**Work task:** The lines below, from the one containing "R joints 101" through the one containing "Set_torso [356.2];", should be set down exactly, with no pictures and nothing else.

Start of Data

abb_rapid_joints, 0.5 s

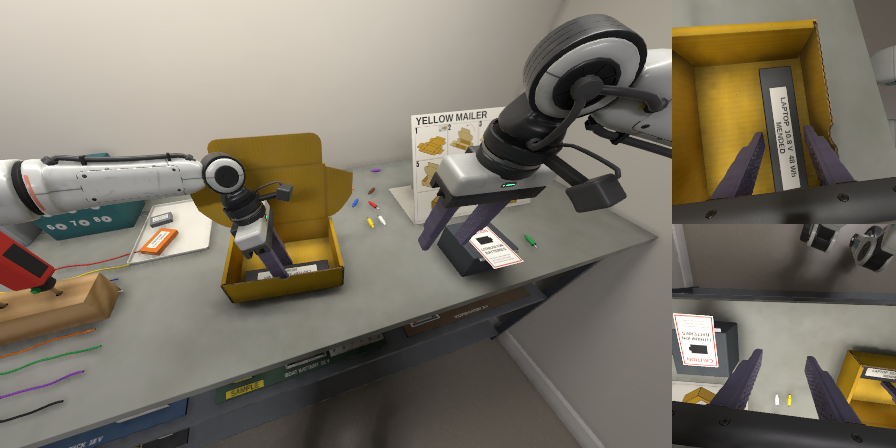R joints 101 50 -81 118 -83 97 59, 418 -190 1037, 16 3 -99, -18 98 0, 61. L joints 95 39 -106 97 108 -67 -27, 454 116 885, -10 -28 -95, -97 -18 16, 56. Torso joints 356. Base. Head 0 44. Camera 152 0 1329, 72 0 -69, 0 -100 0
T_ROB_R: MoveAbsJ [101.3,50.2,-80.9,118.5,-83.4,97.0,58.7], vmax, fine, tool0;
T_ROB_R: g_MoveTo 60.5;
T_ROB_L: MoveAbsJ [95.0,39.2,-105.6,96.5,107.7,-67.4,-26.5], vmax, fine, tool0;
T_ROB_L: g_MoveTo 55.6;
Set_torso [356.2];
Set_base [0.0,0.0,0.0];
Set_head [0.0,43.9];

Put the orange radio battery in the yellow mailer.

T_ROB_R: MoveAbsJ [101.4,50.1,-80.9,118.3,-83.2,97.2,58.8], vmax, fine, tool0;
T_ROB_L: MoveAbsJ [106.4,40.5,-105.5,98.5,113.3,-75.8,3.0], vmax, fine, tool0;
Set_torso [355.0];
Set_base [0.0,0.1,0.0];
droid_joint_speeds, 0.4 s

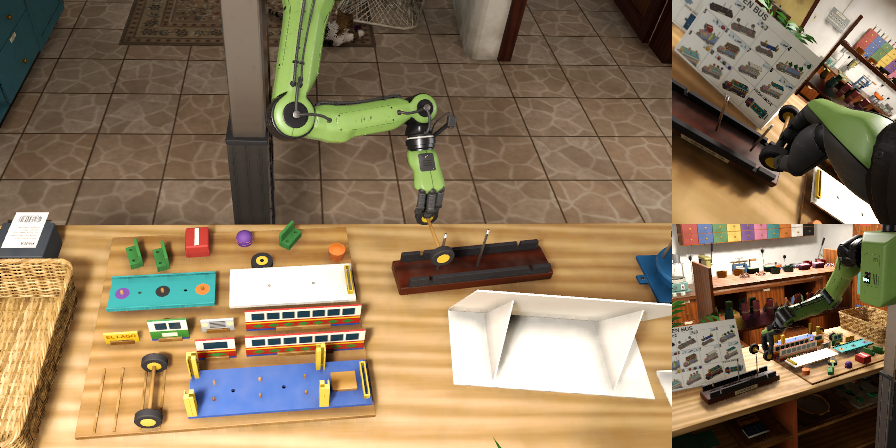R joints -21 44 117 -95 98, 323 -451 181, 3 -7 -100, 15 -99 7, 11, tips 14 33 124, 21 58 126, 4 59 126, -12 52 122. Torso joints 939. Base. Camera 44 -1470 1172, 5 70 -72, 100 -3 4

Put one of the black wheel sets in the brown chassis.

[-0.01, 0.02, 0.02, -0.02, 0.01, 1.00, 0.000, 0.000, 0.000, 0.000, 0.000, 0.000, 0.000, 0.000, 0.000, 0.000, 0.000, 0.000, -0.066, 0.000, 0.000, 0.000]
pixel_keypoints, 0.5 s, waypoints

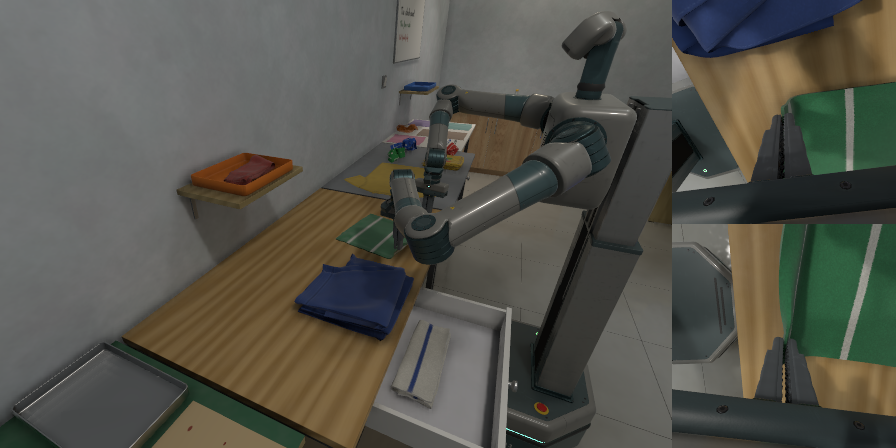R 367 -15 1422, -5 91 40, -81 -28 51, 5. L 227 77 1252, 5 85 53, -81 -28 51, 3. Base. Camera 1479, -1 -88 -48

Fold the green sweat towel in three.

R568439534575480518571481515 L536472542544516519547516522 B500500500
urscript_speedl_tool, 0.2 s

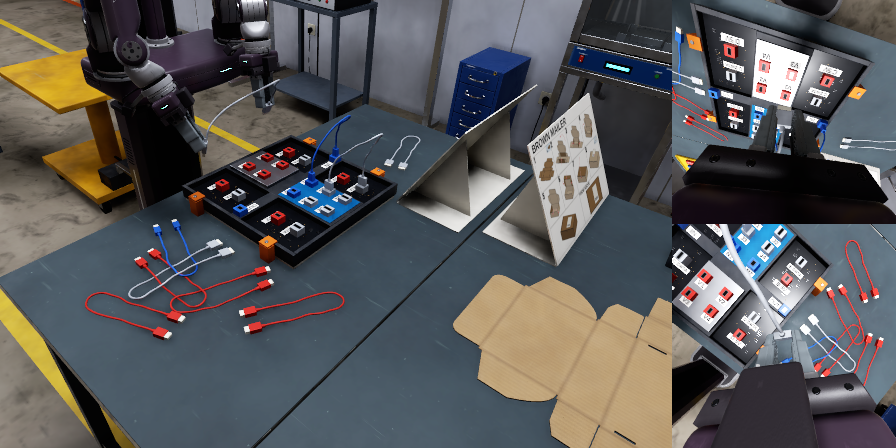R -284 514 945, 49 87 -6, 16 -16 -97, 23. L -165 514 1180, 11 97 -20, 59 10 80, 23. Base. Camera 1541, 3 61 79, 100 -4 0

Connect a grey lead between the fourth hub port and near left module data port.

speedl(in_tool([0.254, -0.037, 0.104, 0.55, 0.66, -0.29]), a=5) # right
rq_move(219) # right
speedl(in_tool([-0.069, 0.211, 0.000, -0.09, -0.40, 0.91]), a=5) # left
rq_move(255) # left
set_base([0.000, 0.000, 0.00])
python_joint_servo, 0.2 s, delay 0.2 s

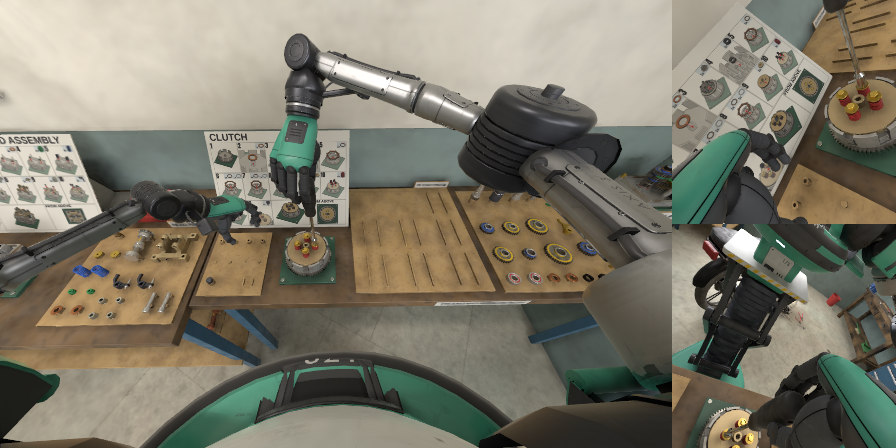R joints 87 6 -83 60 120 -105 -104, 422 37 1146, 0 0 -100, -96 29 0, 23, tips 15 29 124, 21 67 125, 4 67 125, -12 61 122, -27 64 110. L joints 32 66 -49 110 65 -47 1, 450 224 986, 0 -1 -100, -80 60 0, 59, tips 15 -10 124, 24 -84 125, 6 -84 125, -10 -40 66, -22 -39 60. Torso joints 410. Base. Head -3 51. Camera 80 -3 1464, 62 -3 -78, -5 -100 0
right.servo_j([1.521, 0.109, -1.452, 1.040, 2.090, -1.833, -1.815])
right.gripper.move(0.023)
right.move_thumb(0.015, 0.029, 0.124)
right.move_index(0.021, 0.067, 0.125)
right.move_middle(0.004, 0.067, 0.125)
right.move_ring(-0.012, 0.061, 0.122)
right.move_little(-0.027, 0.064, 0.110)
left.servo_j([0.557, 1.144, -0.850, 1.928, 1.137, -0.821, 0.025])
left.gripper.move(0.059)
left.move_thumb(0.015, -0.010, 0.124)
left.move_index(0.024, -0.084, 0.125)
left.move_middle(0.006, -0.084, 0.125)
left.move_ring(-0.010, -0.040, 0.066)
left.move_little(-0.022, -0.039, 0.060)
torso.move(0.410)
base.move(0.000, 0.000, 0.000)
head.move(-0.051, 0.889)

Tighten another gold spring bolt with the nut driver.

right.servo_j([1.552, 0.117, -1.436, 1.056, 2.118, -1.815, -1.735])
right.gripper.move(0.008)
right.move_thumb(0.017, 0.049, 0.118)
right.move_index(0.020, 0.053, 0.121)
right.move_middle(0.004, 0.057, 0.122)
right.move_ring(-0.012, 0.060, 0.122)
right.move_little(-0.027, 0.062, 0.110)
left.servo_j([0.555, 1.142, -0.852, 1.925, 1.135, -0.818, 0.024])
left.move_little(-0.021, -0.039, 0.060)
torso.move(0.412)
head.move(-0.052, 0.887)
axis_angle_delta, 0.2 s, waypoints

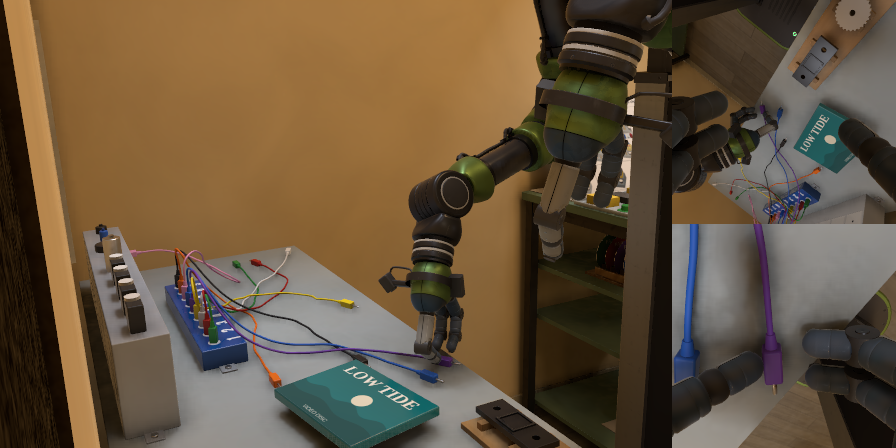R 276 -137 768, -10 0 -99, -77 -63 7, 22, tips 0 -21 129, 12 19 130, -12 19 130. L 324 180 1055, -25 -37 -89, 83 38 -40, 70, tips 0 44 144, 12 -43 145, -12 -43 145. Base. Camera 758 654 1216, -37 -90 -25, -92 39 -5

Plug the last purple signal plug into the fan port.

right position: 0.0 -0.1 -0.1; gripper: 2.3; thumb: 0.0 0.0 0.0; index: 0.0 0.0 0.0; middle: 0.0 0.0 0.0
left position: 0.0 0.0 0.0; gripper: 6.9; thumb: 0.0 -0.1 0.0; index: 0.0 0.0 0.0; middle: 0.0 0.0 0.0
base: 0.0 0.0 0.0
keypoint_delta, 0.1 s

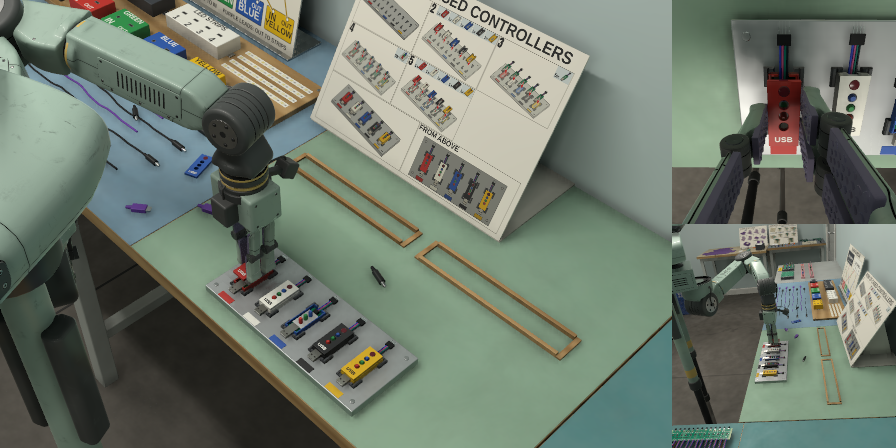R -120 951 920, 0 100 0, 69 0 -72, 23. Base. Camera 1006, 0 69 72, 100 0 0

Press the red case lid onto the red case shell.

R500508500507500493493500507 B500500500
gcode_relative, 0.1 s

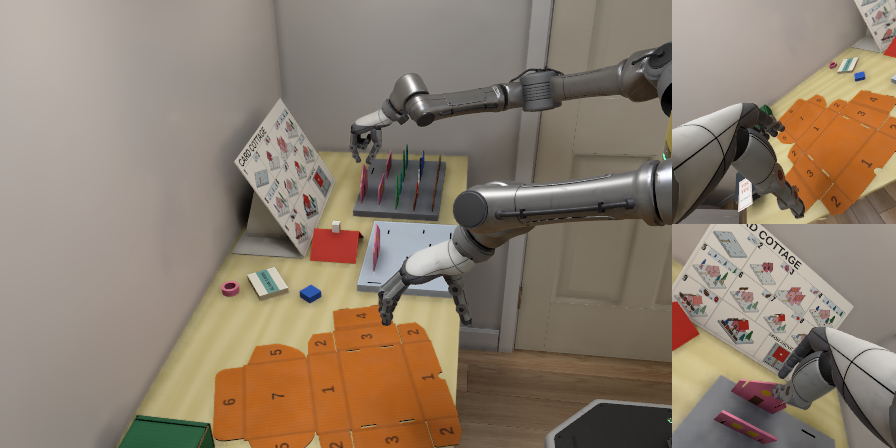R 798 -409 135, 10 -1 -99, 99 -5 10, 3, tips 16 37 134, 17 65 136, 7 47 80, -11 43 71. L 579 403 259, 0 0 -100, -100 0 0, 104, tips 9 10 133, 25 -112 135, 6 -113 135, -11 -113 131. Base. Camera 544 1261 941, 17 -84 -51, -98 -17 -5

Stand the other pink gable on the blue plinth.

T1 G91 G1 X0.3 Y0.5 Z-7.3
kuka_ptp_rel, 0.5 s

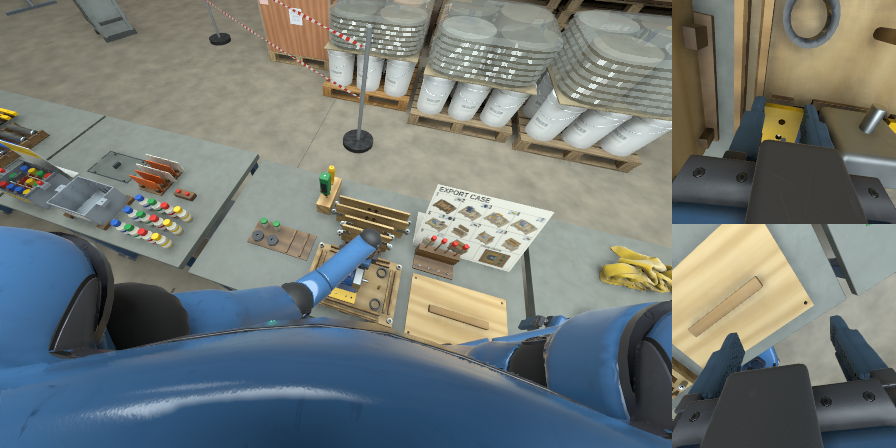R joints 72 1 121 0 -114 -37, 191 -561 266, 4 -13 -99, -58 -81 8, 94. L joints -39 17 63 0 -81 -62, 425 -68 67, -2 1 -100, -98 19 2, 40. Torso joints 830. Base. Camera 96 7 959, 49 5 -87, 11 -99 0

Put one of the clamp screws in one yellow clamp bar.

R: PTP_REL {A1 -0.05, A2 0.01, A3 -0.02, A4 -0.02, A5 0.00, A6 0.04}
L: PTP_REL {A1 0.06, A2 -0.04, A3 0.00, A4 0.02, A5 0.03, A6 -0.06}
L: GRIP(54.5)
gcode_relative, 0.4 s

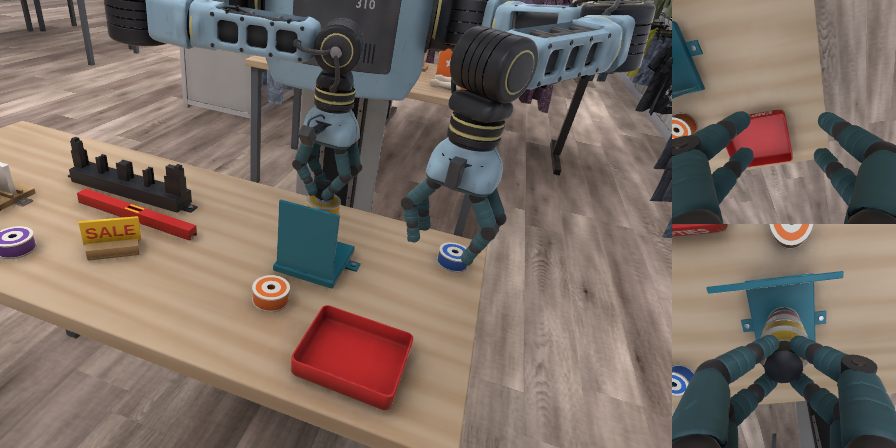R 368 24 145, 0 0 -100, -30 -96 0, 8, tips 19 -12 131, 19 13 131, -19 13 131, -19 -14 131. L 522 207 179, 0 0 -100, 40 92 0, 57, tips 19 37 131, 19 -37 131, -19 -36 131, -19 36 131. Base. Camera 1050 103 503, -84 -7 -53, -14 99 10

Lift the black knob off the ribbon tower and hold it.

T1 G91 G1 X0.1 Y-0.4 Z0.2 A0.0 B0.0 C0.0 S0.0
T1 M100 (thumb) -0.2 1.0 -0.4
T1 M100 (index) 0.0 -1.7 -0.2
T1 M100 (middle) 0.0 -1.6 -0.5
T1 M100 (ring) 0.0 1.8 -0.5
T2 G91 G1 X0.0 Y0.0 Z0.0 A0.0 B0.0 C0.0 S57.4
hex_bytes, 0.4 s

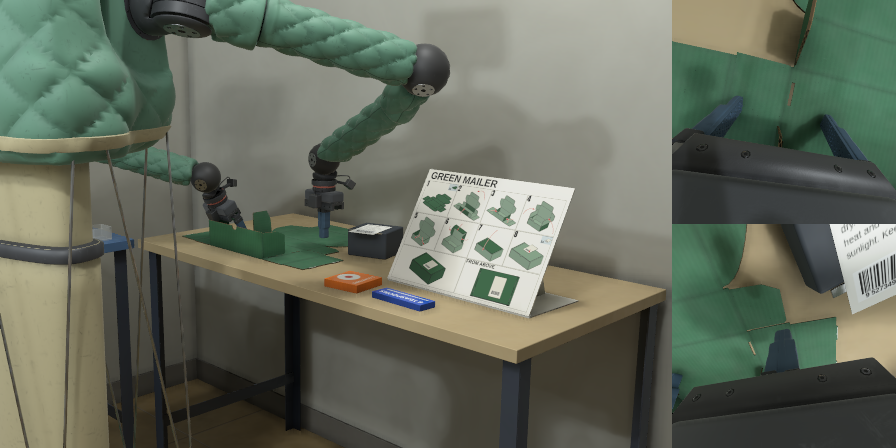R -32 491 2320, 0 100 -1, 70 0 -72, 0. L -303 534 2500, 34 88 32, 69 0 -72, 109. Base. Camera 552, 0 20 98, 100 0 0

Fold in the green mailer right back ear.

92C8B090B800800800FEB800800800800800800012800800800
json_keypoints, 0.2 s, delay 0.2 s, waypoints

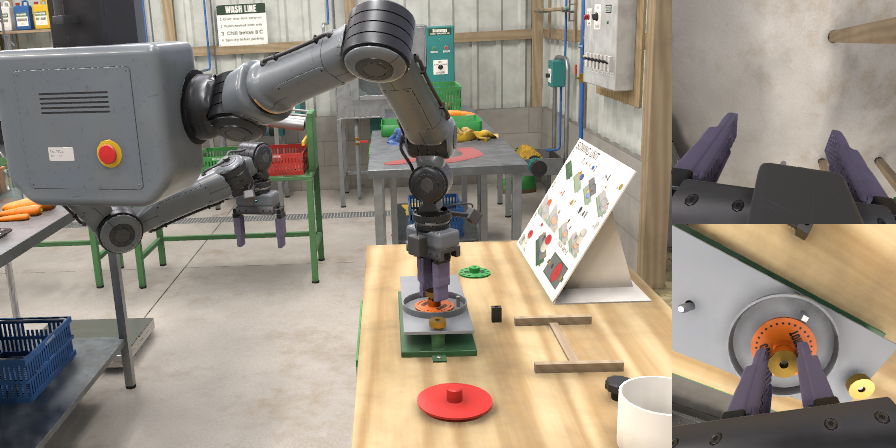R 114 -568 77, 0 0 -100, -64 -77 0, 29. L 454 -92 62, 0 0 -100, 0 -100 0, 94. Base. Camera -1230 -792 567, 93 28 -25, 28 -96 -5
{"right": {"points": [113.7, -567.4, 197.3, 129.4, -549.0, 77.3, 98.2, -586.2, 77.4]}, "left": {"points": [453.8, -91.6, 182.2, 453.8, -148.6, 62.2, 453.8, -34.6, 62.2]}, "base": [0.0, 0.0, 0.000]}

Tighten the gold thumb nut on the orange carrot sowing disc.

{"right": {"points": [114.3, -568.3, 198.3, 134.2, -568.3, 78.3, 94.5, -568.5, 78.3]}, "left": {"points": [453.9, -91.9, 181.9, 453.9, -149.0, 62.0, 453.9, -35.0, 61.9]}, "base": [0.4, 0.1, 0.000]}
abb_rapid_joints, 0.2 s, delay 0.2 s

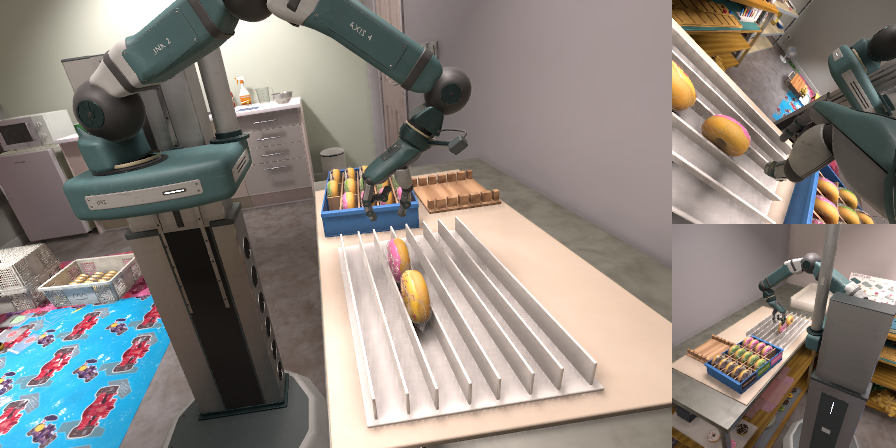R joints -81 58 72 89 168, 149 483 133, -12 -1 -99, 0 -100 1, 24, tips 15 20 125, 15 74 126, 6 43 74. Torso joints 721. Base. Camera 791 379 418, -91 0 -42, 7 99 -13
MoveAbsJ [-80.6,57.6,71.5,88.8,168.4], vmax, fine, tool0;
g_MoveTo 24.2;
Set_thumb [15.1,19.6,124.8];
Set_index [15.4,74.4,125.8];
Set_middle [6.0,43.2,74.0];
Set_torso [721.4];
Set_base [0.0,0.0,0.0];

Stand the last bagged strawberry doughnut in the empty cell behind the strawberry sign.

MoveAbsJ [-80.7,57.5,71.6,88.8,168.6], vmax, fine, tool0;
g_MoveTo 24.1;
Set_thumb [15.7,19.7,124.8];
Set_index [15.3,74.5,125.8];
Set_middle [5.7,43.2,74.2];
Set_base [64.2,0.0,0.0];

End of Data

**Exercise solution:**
R joints 101 50 -81 118 -83 97 59, 418 -190 1037, 16 3 -99, -18 98 0, 61. L joints 95 39 -106 97 108 -67 -27, 454 116 885, -10 -28 -95, -97 -18 16, 56. Torso joints 356. Base. Head 0 44. Camera 152 0 1329, 72 0 -69, 0 -100 0
T_ROB_R: MoveAbsJ [101.3,50.2,-80.9,118.5,-83.4,97.0,58.7], vmax, fine, tool0;
T_ROB_R: g_MoveTo 60.5;
T_ROB_L: MoveAbsJ [95.0,39.2,-105.6,96.5,107.7,-67.4,-26.5], vmax, fine, tool0;
T_ROB_L: g_MoveTo 55.6;
Set_torso [356.2];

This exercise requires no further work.